Наскоро сварив пельменей, мама покормила Котю и уложила спать на сундучок. Сон снова не шел. Хитрый глаз усатого на стене внушал безотчетный страх. Пока Котя украдкой изучал портрет вождя, он слышал, как мама доела то, что за ним осталось, и, помыв тарелку, окликнула старуху:
– Гертруда Яновна, можно вас на минуту? Мне необходимо с вами поговорить.

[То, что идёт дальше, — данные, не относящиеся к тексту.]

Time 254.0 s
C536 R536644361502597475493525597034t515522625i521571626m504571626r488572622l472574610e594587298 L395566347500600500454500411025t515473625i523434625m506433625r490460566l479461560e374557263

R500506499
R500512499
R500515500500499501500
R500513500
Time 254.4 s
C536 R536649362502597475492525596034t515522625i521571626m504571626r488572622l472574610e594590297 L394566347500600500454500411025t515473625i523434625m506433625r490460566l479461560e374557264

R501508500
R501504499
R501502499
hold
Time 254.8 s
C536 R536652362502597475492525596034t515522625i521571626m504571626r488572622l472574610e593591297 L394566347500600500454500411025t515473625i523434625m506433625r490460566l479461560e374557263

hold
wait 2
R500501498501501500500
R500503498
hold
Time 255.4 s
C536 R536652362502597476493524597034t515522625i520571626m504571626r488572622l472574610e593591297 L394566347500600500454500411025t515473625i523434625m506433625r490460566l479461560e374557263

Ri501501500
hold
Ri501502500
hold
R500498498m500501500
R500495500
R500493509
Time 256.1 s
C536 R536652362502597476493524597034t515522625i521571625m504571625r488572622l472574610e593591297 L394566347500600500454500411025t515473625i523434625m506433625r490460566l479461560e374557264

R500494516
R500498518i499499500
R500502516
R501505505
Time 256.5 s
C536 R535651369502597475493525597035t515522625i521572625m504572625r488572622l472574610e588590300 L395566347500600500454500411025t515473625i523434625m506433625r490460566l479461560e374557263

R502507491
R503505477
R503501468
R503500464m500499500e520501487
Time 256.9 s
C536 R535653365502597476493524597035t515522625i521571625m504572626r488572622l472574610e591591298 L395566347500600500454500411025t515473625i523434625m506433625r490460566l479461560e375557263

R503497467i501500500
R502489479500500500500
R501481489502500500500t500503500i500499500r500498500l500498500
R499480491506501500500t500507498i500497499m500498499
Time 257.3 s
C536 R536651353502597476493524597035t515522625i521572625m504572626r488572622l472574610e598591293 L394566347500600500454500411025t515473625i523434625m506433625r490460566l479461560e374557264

Ведьма, что-то недовольно бурча себе под нос, поднялась из-за письменного стола и, кинув на Котю неприязненный взгляд, направилась на кухню. Чиркнула спичка о коробок, и громыхнула какая-то посуда.
– Слушаю, Наташа, – сухо проговорила бабушка, и Котя поежился, представив себе, как жутко маме, если даже у него, находящегося на приличном расстоянии, от этого голоса мороз по коже.
– Гертруда Яновна, сделайте одолжение, посидите с Котей, – быстро заговорила мать. – Завтра никак нельзя его брать на работу. Мне запретили приводить Котю в дом.
– Почему это я? – неподдельно изумилась старуха. – С какой это стати я должна сидеть с твоим, Наталья, сыном?
– Без прописки Котю в садик не берут, – с нажимом сказала мама. – Мне больше некого просить.
– А где твои родные? Где семья?
– На Севере. – Голос матери дрогнул. – В Магадане.